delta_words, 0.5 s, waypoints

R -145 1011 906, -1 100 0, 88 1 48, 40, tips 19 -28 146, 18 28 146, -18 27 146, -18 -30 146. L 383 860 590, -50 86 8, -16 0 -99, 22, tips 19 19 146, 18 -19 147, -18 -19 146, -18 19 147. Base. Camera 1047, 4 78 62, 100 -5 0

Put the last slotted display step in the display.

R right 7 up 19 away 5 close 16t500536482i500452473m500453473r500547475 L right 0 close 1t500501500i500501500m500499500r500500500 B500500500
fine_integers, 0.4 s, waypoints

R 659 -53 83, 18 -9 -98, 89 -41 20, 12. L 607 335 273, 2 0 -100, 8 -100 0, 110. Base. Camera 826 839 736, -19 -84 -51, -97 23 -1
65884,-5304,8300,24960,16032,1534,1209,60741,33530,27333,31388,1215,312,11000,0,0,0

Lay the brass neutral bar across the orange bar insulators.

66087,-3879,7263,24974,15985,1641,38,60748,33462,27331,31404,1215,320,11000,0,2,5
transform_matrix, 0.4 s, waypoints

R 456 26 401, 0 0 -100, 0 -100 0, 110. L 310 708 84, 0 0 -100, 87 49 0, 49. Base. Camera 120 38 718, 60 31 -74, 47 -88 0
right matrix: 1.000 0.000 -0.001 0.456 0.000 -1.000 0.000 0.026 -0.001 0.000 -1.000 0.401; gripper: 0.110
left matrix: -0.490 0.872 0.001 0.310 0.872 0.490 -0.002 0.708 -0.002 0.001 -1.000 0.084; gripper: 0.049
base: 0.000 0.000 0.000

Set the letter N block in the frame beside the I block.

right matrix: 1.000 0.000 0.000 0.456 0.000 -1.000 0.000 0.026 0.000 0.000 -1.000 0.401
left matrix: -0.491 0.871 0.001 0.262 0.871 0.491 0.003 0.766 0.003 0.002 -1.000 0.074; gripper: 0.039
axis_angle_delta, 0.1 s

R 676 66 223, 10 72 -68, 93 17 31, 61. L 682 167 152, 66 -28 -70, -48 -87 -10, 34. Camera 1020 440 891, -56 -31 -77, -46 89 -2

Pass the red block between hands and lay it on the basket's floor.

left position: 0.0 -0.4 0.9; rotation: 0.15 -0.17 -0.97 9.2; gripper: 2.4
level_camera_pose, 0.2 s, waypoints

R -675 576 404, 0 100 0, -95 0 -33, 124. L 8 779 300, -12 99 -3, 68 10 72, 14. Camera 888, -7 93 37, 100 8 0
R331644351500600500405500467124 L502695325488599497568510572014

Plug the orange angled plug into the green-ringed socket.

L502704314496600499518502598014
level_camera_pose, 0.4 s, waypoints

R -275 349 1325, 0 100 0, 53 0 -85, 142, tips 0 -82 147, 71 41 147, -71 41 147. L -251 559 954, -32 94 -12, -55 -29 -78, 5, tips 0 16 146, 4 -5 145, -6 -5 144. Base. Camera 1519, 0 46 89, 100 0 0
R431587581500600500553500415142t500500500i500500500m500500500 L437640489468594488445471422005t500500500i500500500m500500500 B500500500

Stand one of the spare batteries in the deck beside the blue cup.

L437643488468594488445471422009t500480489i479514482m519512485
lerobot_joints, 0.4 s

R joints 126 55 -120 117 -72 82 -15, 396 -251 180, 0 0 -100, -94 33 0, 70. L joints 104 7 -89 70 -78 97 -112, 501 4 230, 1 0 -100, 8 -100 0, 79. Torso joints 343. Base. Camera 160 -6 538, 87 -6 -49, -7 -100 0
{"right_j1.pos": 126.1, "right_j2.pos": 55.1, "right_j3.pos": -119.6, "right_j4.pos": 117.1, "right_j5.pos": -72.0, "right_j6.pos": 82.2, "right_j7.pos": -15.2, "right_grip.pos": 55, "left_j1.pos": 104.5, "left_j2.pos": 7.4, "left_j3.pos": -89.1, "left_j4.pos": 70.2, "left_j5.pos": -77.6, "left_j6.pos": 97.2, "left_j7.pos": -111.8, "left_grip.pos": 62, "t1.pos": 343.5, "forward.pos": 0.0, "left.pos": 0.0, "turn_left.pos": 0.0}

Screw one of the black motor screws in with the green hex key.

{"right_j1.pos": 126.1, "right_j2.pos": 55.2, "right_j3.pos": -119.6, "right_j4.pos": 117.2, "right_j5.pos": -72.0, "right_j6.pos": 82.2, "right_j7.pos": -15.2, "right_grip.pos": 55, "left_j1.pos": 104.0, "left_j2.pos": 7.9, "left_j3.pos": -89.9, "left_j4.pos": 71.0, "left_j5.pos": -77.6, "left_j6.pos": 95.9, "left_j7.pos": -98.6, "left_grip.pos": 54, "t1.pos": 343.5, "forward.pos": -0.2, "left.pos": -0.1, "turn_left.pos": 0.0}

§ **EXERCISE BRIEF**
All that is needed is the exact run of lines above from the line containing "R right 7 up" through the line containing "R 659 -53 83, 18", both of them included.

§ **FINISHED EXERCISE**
R right 7 up 19 away 5 close 16t500536482i500452473m500453473r500547475 L right 0 close 1t500501500i500501500m500499500r500500500 B500500500
fine_integers, 0.4 s, waypoints

R 659 -53 83, 18 -9 -98, 89 -41 20, 12. L 607 335 273, 2 0 -100, 8 -100 0, 110. Base. Camera 826 839 736, -19 -84 -51, -97 23 -1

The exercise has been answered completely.